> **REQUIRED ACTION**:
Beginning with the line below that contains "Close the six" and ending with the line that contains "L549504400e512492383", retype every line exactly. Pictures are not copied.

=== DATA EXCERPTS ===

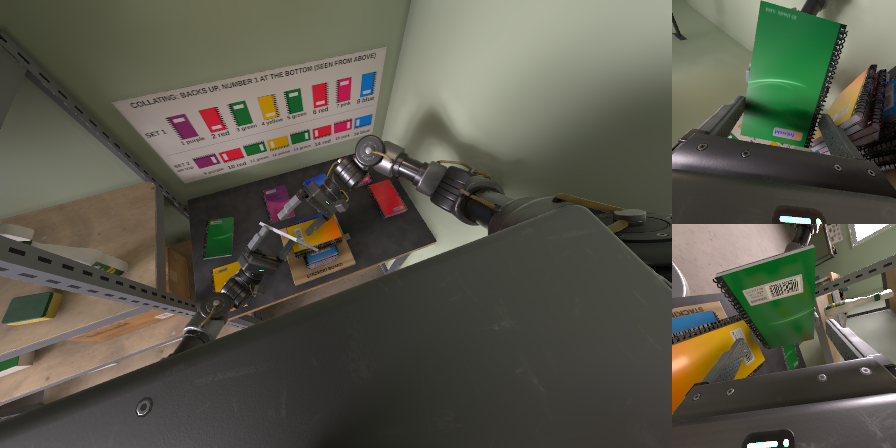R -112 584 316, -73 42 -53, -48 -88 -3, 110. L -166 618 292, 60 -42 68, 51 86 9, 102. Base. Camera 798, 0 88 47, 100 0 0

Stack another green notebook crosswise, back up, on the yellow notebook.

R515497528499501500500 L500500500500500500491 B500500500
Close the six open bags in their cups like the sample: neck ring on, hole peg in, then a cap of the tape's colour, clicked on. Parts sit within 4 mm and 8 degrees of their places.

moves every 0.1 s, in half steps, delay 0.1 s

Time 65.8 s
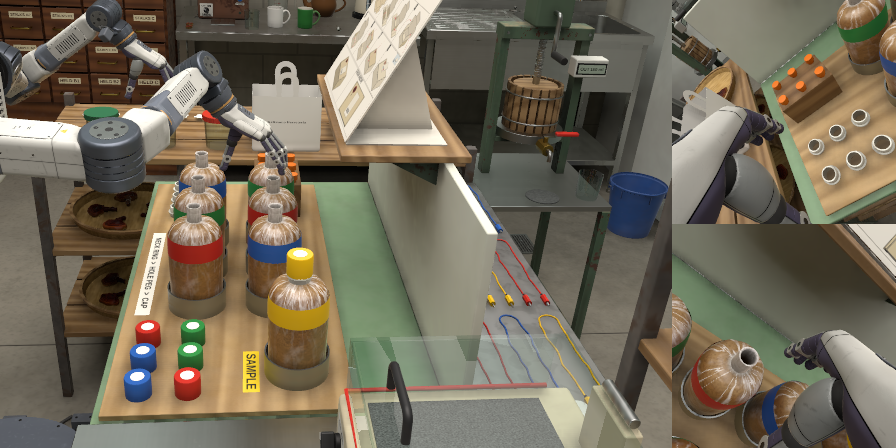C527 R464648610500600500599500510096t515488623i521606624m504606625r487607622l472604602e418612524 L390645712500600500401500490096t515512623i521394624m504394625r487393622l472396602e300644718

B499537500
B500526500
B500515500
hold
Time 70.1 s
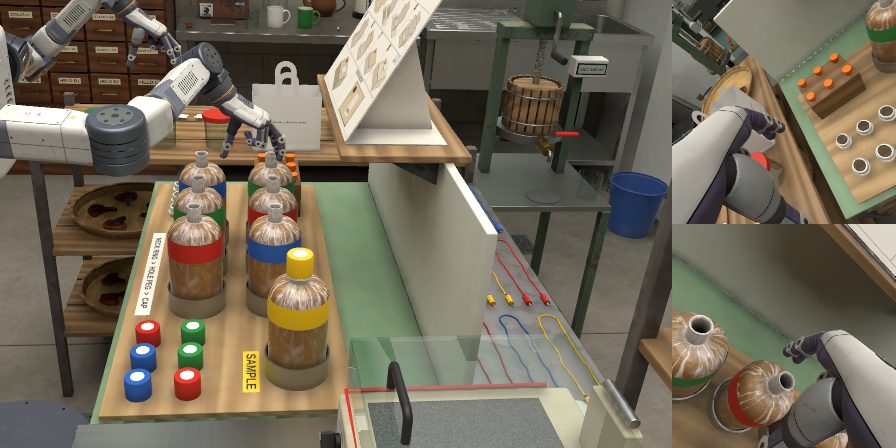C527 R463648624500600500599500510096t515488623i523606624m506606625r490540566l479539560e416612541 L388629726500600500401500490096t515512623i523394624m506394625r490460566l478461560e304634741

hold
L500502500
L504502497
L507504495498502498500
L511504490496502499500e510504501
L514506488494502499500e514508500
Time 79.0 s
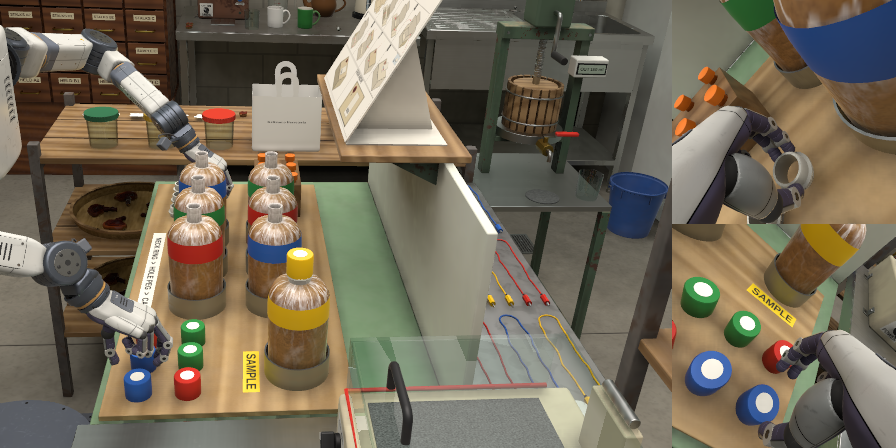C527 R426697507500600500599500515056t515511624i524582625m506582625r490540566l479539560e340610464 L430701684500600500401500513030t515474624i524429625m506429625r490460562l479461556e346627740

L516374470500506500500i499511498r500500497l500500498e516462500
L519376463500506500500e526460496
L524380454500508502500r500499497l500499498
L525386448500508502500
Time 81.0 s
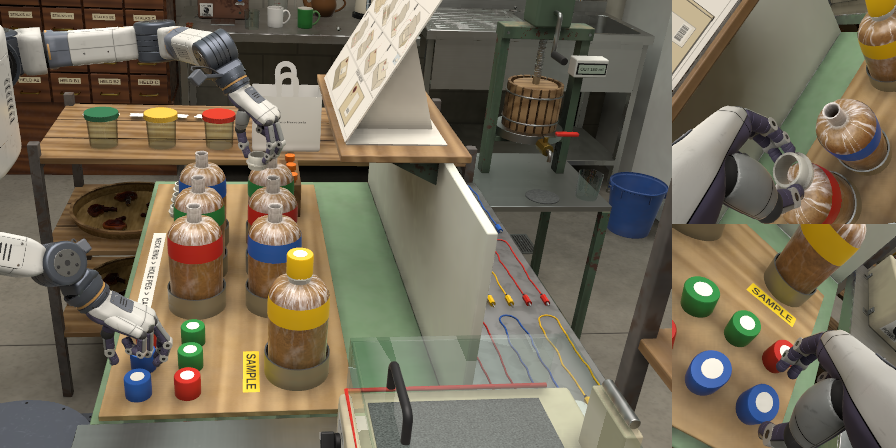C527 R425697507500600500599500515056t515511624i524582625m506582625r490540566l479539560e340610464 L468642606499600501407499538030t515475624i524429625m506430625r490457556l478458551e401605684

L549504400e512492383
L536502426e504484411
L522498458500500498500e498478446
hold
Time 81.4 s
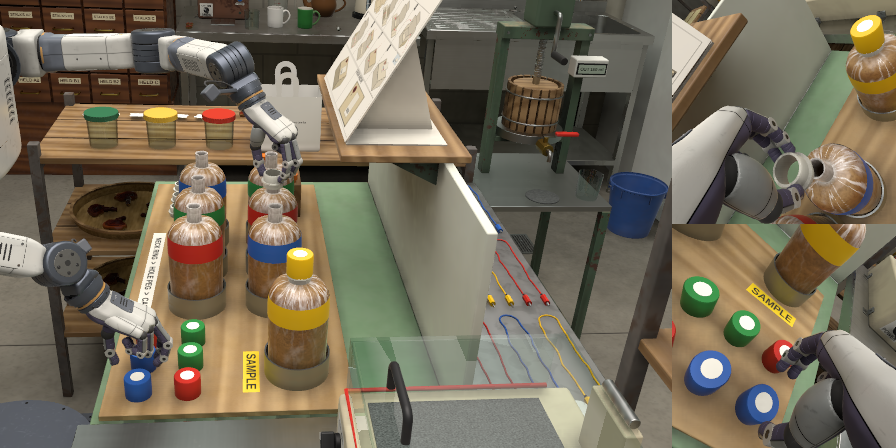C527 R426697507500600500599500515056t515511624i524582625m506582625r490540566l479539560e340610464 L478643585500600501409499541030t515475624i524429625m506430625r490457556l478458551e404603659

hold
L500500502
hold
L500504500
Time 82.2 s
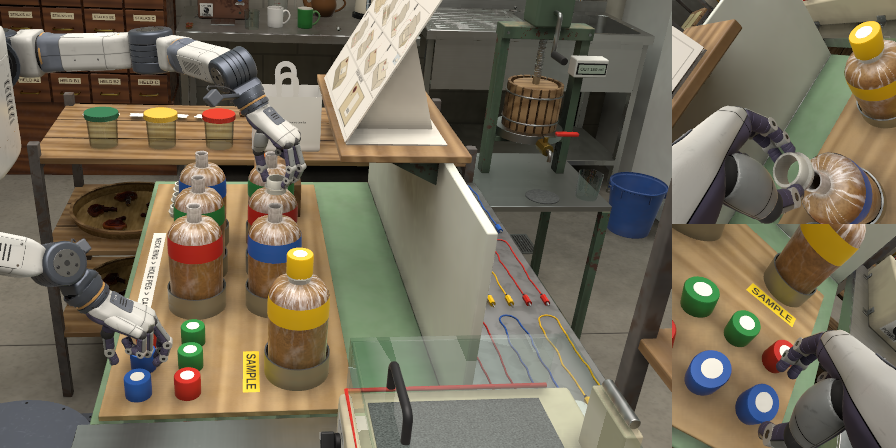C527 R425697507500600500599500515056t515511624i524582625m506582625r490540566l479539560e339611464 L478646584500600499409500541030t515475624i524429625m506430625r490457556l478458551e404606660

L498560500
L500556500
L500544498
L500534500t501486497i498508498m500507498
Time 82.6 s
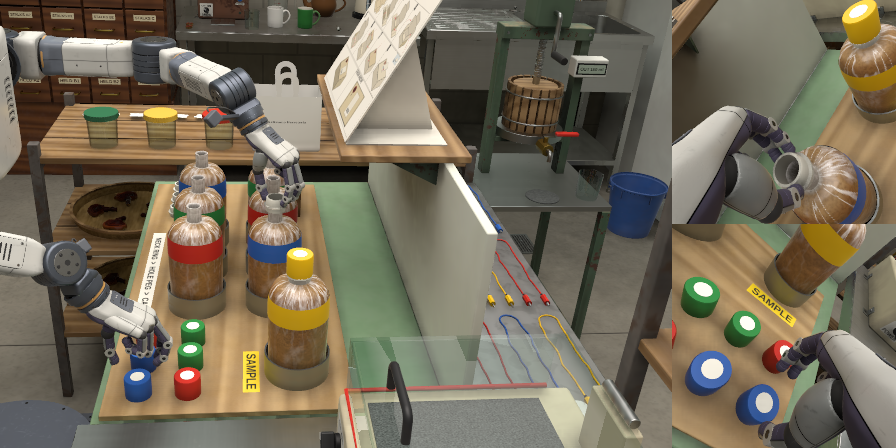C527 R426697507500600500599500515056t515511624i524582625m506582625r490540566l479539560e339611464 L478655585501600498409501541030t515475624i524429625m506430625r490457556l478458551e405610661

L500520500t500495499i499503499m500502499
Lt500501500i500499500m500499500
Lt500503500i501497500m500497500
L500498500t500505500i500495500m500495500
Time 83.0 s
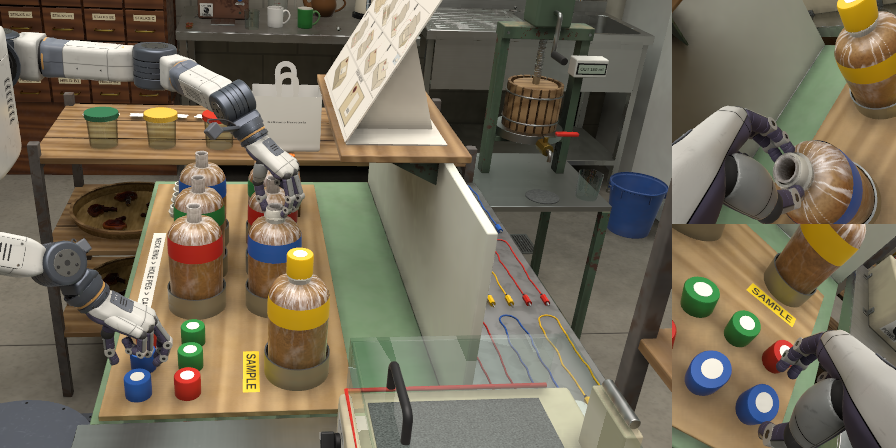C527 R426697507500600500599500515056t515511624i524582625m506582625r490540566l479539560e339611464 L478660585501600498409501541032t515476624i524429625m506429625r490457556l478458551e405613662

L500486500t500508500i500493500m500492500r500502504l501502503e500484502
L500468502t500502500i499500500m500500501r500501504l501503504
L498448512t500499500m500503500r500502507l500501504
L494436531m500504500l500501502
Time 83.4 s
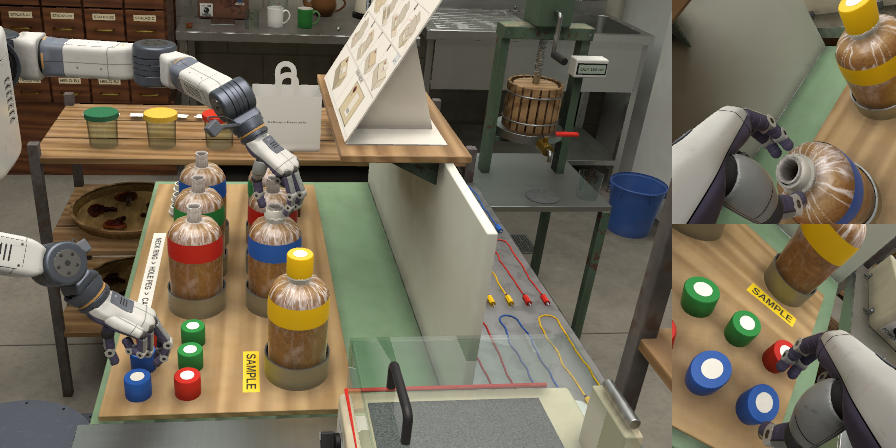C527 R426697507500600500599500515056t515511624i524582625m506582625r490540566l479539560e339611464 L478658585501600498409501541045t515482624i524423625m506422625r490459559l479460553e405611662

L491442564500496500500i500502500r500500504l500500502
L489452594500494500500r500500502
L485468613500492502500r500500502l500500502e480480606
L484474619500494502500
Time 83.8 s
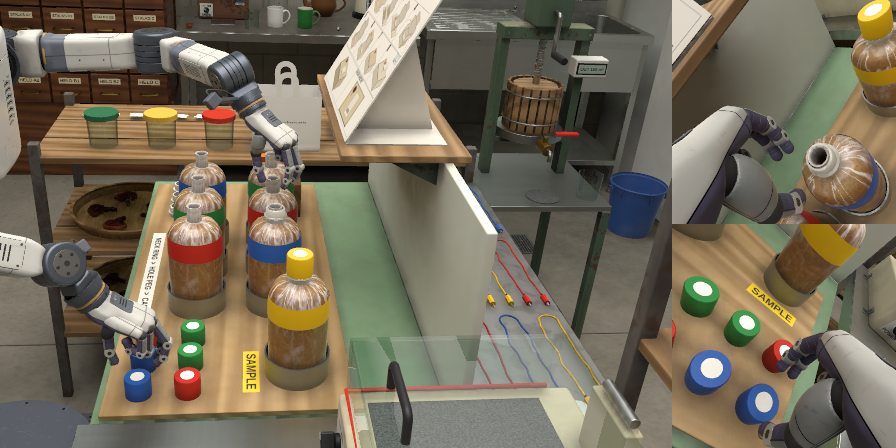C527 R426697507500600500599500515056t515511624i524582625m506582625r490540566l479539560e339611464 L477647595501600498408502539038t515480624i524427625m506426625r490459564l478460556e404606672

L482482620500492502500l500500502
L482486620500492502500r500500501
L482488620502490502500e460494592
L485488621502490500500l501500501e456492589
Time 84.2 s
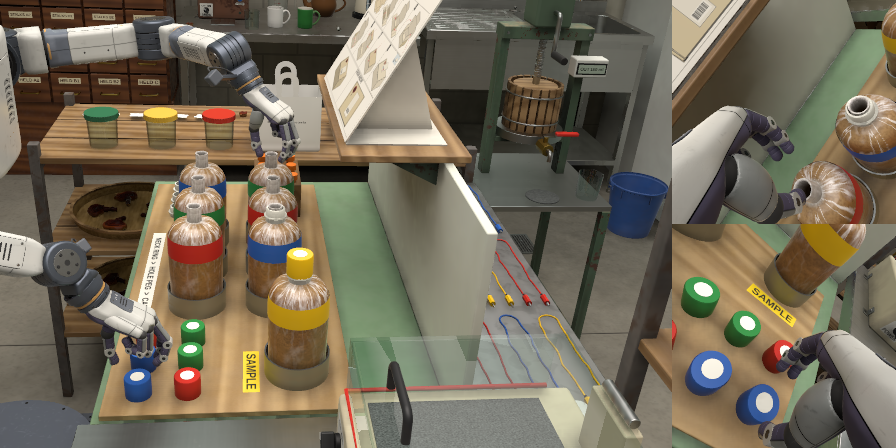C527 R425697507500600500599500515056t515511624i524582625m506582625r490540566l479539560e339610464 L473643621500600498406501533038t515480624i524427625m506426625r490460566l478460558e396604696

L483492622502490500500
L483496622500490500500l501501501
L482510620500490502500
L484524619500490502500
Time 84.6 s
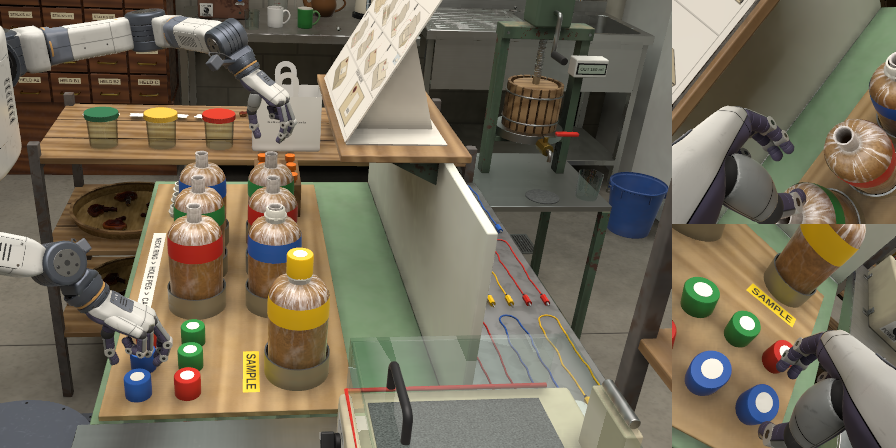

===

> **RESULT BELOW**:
Close the six open bags in their cups like the sample: neck ring on, hole peg in, then a cap of the tape's colour, clicked on. Parts sit within 4 mm and 8 degrees of their places.

moves every 0.1 s, in half steps, delay 0.1 s

Time 65.8 s
C527 R464648610500600500599500510096t515488623i521606624m504606625r487607622l472604602e418612524 L390645712500600500401500490096t515512623i521394624m504394625r487393622l472396602e300644718

B499537500
B500526500
B500515500
hold
Time 70.1 s
C527 R463648624500600500599500510096t515488623i523606624m506606625r490540566l479539560e416612541 L388629726500600500401500490096t515512623i523394624m506394625r490460566l478461560e304634741

hold
L500502500
L504502497
L507504495498502498500
L511504490496502499500e510504501
L514506488494502499500e514508500
Time 79.0 s
C527 R426697507500600500599500515056t515511624i524582625m506582625r490540566l479539560e340610464 L430701684500600500401500513030t515474624i524429625m506429625r490460562l479461556e346627740

L516374470500506500500i499511498r500500497l500500498e516462500
L519376463500506500500e526460496
L524380454500508502500r500499497l500499498
L525386448500508502500
Time 81.0 s
C527 R425697507500600500599500515056t515511624i524582625m506582625r490540566l479539560e340610464 L468642606499600501407499538030t515475624i524429625m506430625r490457556l478458551e401605684

L549504400e512492383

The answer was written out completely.